Re: Q&A: control codes from François Yergeau on 2003-05-26 (public-i18n-geo@w3.org from May 2003)

From: François Yergeau <francois@yergeau.com>
Date: Mon, 26 May 2003 10:29:12 -0400
To: Tex Texin <tex@i18nguy.com>
Cc: GEO <public-i18n-geo@w3.org>, Bjoern Hoehrmann <derhoermi@gmx.net>
Message-id: <3ED224B8.1050905@yergeau.com>
Comments embedded below.

Tex Texin a écrit:
>   Questions & Answers: HTML, XHTML, XML and control code characters

"control code characters" looks wrong to me.  Should be "control codes" 
or "control characters".


>     Question...
> 
> Are there any differences in the way HTML, XML, and XHTML support the 
> "control code" characters (U+0001-U+001F)?

This shouldn't be restricted to the range U+0001-U+001F.  As the title 
implies, it should also cover the C1 range.  The issues and solutions 
are pretty much the same for C0 and C1, although details differ.  See 
also my comment on Note 1 below.

>     Answer...
> 
> Yes, there are differences. The control characters in the range 
> U+0001-U+001F are also known as the "C0" range.1, <#note1> 2 <#note2> 
> The differences between HTML, XML, and XHTML, in supporting the C0 range 
> can be important if you have existing data that includes characters in 
> the C0 range, and you want to represent those characters within one of 
> the markup languages.
> 
> Note, that when control characters are used for formatting text, for 
> example Form Feed, U+000C, it is better to replace the characters with 
> appropriate markup3 <#note3>. If the data is not really textual, but 
> binary, then it may be more practical to encode it, for example using 
> base64.
> 
> When C0 characters represent other kinds of text data, it can be 
> important to maintain the character values in context.
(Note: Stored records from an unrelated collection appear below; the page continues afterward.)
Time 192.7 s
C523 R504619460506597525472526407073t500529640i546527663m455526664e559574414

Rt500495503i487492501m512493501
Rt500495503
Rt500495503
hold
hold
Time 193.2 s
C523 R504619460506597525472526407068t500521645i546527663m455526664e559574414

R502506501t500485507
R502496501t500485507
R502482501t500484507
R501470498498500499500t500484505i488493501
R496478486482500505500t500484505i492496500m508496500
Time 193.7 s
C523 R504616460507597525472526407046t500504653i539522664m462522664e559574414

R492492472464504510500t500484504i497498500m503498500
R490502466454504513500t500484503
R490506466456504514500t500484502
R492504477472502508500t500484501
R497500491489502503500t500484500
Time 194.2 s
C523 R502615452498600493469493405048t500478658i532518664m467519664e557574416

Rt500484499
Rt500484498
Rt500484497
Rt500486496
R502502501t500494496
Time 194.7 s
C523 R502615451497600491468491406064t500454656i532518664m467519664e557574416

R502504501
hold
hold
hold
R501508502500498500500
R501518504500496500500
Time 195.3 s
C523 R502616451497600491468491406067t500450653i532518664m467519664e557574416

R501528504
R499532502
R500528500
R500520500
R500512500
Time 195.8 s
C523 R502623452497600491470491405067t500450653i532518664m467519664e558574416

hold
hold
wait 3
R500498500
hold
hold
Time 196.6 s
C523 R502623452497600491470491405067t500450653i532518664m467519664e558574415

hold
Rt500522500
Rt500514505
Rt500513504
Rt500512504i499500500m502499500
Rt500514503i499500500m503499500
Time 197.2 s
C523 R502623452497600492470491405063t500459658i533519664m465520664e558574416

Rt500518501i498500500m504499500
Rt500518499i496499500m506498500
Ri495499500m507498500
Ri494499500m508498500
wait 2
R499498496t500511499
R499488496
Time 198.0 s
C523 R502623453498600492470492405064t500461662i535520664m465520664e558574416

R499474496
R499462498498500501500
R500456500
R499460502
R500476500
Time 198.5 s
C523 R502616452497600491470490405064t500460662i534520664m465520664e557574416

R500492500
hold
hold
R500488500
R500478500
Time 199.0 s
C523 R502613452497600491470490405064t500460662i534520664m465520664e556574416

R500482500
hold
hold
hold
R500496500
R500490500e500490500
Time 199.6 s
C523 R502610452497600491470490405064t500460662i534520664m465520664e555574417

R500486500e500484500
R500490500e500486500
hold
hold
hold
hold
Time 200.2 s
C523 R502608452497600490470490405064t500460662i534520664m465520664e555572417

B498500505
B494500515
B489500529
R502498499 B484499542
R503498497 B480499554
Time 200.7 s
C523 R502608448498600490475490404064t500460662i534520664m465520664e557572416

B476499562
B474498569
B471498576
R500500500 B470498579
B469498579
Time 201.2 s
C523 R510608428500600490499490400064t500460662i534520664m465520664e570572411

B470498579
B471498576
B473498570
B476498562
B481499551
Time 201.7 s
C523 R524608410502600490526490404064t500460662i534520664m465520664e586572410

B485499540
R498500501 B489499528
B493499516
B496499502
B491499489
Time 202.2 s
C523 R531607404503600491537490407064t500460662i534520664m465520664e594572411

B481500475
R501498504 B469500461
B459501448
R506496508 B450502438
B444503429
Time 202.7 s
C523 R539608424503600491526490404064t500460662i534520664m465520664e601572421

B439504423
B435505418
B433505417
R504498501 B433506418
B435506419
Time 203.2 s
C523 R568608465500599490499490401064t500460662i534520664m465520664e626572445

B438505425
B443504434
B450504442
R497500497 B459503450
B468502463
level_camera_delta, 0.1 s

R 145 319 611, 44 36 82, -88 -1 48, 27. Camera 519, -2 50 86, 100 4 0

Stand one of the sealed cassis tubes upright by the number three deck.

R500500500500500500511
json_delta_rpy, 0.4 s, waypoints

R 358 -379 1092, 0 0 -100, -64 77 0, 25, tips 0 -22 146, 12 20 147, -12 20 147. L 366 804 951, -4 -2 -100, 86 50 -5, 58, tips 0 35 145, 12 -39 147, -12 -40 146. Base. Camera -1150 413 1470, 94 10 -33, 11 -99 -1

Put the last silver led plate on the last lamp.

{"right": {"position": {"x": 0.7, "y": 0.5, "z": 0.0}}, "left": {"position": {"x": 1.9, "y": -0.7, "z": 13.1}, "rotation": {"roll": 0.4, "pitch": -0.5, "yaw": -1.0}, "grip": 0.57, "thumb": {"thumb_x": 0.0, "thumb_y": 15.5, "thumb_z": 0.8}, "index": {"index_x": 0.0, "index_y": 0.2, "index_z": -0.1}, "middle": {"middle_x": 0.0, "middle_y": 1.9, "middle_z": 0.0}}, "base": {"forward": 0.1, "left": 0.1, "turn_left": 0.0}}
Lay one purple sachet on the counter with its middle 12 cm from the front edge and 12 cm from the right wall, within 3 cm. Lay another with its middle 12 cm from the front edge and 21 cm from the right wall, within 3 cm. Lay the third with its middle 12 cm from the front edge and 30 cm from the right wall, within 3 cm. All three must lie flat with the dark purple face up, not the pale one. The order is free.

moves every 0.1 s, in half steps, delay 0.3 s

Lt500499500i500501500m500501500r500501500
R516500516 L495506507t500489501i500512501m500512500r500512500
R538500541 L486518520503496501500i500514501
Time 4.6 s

The display of 
> most of the C0 characters by browsers is behavior that is unspecified. 
> Maintenance of C0 range characters in text is generally more important 
> for data interchange. Programmers working with legacy applications that 
> may have data in the C0 range should be aware of which markup languages 
> support the range.
> 
> A brief statement of the situation is:
> 
>     * HTML supports the C0 range.

Really?  Hmmm, yes, the spec seems to say that.  Your mileage may vary 
though, especially with U+0000 NULL.  If I put &#x0000; in an HTML file, 
IE6 displays it as "&#x0000;", litterally.  It doesn't interpret it as 
an NCR.  Other NCRs in the C0 and C1 ranges variously give a 
missing-glyph rectangle or nothing at all.  &#x0080; yields a euro sign!

>     * XML 1.0 and XHTML do not allow these characters.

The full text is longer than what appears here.